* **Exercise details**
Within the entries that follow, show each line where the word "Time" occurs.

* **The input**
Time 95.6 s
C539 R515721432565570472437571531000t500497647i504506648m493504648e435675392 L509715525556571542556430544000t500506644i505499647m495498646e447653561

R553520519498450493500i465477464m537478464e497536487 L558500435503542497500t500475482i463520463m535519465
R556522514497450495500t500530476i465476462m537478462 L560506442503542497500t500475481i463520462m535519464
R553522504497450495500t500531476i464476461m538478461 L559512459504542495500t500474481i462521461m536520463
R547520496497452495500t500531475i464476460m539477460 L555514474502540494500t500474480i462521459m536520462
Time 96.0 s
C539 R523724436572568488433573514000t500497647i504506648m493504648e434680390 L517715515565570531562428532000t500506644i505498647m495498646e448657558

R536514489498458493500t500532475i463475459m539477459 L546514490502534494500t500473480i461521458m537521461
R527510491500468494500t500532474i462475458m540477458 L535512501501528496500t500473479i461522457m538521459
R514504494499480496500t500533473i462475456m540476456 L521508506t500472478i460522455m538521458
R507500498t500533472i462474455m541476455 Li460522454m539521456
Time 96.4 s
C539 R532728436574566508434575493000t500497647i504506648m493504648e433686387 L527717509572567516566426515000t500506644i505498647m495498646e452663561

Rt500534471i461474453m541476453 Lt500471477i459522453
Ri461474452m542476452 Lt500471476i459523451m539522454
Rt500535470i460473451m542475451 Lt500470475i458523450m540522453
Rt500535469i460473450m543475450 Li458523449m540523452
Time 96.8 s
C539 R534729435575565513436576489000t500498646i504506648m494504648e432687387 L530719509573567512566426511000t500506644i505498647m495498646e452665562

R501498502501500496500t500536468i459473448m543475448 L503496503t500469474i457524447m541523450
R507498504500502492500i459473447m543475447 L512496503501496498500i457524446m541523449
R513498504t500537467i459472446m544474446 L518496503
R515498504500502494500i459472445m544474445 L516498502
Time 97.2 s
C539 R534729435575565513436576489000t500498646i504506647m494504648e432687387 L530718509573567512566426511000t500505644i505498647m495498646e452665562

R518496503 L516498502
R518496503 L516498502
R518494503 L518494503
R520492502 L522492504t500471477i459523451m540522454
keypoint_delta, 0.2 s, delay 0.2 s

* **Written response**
Time 95.6 s
Time 96.0 s
Time 96.4 s
Time 96.8 s
Time 97.2 s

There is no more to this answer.